Flash Repay — a nifty feature
Flash Repay is a new feature to make the user experience smooth for liquidity providers. As a liquidity provider on Timeswap, you are both a lender and borrower at all times, this results in LPs also having a borrowing position which you will see when you navigate to the Borrow tab. This borrow position has to be repaid before the pool maturity, provided the value of collateral locked is higher than the value of debt.
With the Flash Repay feature you don’t need to bring in more assets to repay your debt. Simply use the Flash Repay functionality to repay your debt by utilizing the flashswap function available with DEXs such as Quickswap and Uniswap.
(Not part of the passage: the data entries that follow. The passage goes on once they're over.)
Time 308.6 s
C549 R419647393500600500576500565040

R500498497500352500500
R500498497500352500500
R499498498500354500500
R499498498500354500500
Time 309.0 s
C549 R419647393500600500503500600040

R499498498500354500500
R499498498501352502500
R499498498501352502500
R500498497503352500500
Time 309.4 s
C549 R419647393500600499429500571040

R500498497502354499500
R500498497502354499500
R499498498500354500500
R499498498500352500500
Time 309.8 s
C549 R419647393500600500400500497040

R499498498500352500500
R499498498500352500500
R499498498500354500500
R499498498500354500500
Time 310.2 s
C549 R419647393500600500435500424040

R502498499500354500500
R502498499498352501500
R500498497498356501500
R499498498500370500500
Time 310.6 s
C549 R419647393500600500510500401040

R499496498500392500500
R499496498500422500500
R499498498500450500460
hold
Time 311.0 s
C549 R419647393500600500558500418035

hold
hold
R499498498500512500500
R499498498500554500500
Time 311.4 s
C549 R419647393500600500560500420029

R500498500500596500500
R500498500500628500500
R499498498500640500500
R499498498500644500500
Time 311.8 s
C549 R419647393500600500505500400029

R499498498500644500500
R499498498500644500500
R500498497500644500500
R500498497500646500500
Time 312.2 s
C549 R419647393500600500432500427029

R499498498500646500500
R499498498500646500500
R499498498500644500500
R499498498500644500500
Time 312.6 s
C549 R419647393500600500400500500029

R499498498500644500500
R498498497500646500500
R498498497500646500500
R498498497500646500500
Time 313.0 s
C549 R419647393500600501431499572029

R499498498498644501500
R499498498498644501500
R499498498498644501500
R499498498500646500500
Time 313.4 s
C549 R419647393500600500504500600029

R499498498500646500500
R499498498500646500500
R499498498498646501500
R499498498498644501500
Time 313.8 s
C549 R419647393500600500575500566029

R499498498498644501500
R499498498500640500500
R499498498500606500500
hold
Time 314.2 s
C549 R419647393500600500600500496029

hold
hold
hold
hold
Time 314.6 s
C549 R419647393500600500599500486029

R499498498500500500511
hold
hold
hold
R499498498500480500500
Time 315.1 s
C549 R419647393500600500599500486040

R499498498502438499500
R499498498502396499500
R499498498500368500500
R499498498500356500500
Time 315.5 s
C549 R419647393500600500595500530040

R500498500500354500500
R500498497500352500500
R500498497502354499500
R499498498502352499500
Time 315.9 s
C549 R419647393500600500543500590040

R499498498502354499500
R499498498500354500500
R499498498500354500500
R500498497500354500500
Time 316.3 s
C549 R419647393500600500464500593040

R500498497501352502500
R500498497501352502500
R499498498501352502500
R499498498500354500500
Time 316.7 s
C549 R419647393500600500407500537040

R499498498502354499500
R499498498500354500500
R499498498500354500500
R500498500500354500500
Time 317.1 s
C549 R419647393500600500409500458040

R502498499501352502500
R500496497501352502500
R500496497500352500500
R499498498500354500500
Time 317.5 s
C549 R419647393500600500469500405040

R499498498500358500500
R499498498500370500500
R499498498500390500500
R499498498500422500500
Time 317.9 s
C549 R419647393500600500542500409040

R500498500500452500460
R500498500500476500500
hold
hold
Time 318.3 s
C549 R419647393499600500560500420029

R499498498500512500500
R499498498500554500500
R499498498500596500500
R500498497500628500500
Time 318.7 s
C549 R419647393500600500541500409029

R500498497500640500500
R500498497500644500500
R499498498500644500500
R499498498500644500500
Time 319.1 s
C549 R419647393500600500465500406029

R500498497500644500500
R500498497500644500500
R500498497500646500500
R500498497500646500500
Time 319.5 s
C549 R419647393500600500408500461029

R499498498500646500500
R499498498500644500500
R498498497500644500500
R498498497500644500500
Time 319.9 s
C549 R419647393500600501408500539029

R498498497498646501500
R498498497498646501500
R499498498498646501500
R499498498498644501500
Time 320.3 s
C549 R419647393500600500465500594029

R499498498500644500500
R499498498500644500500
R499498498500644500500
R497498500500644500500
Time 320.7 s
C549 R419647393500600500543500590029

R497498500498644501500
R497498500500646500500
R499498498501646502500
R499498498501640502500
When you click Flash Repay, the dApp will use flashswap functionality to repay your debt and the remaining collateral left after repaying your debt will be transferred to your wallet.
We have many exciting rewards lined up for Liquidity providers who are participating in the Supernova launch event. Head over to our discord to learn more about the qualifying criteria and the rewards which includes NFTs and other future rewards! You don’t want miss this!
We are extremely excited to launch permissionless liquidity and enable truly permissionless & decentralized money market in DeFi. The era of CeFi and CeDeFi based opaque lending is over in Crypto after the recent blow ups of many lenders, the open and transparent ledger of DeFi applications continue to perform as usual under all market conditions and we are excited to be part of this movement of bringing DeFi to the wider world. With permissionless pool creation to be launched in the next few weeks we will become the first fully decentralized and self-sufficient money market protocol in DeFi. We are ready, are you anon?